21. The MSC according to claim 20, wherein the control unit is
further configured to: add, according to the offload indication
received by the receiving unit, a tariff indication to a charging
data record for voice call fallback of the one or more user
equipments before the sending unit sends the return-to-LTE-domain
information.
22. The MSC according to claim 20, wherein the control unit is
further configured to: before the sending unit sends the
return-to-LTE-domain information, determine, according to the
offload indication received by the receiving unit, that high-speed
encoding and decoding is used during the voice call of the one or
more user equipments.
23. A mobility management entity (MME), comprising: a first control
unit, configured to determine one or more user equipments for which
single radio voice call continuity (SRVCC) offloading is already
performed; and a second control unit, configured to switch the one
or more user equipments determined by the first control unit from a
circuit switched (CS) domain to a Long Term Evolution (LTE)
domain.
24. The MME according to claim 22, further comprising: a third
control unit, configured to determine, before the first control
unit determines the one or more user equipments, the MME is in a
normal state.
25. The MME according to claim 24, further comprising: a receiving
unit configured to: receive cell congestion information sent by a
network side device, wherein the cell congestion information
comprises a cell congestion level and cell information; and wherein
the third control unit is configured to determine, according to the
cell congestion information received by the receiving unit, the MME
is in a normal state.
26. The MME according to claim 24, wherein the third control unit
is further configured to: collect statistics about a
quality-of-service class identifier (QCI) bearer setup success
rate; and when the QCI bearer setup success rate is greater than a
preset threshold, determine the MME is in a normal state.
Description
CROSS-REFERENCE TO RELATED APPLICATION
[0001] This application is a continuation of International
Application No.

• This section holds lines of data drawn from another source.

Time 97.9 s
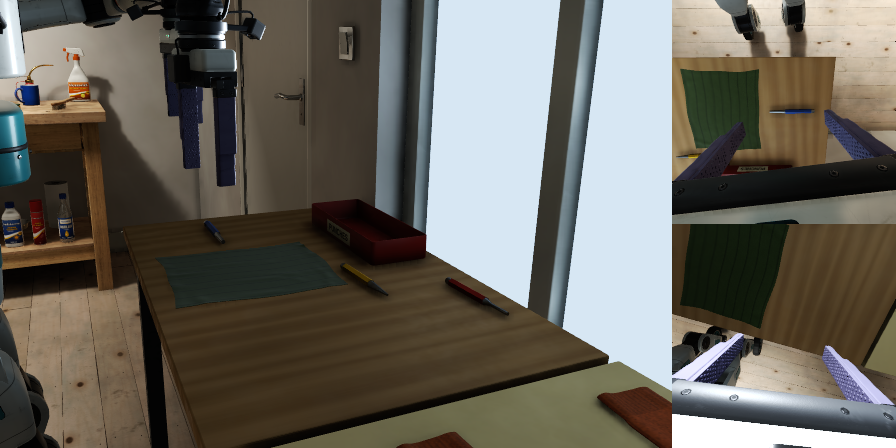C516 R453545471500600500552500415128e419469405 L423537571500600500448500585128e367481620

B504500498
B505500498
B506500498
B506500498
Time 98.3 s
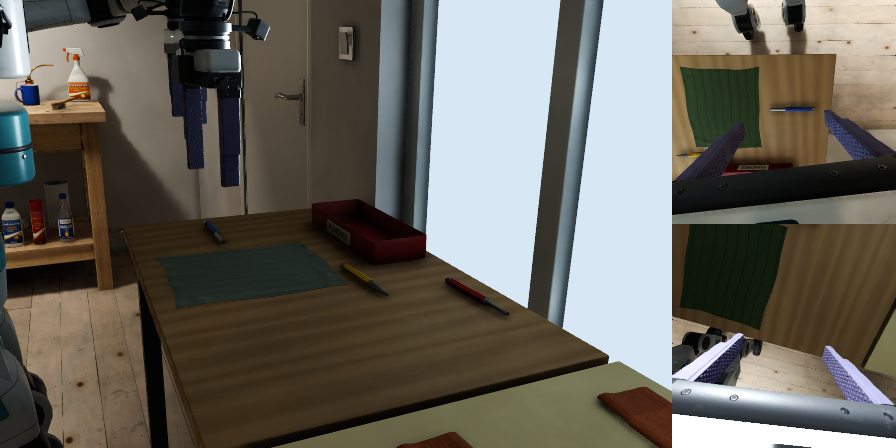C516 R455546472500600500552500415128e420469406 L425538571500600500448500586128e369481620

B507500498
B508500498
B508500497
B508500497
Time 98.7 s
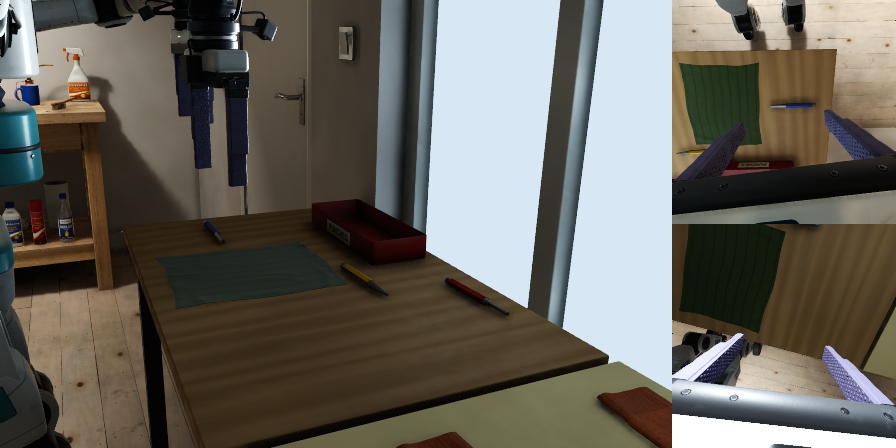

PCT/CN2013/084754, filed on Sep. 30, 2013, which
claims priority to Chinese Patent Application No. 201310071325.4,
filed on Mar. 6, 2013, both of which are hereby incorporated by
reference in their entireties.
TECHNICAL FIELD
[0002] The embodiments of the present invention relate to the field
of wireless communications technologies, and more specifically, to
a congestion control implementation method and apparatus.
BACKGROUND
[0003] With development of technologies, high bandwidth promised by
a Long Term Evolution (Long Term Evolution, "LTE" for short)
network brings a great opportunity for mobile bandwidth growth.
Compared with an LTE data service, voice over LTE (Voice Over LTE,
"VoLTE" for short) raises a higher requirement on wireless coverage
resources, mainly because VoLTE requires higher quality-of-service
(Quality-of-Service, QoS), and has a lower delay tolerance. In
addition, VoLTE supports high-definition audio and video encoding
and decoding, which means that VolTE has a higher bandwidth
requirement, bandwidth usage of VoLTE needs to be preferably
guaranteed by LTE resources scheduling. For the foregoing reasons,
a growth in VoLTE subscriber base means coverage shrinkage of an
LTE cell, thereby increasing cell congestion and resulting in
phenomena such as call drops or blocked calls.
SUMMARY
[0004] The embodiments of the present invention provide a
congestion control implementation method and apparatus, so as to
reduce LTE cell load when the number of VoLTE users increases.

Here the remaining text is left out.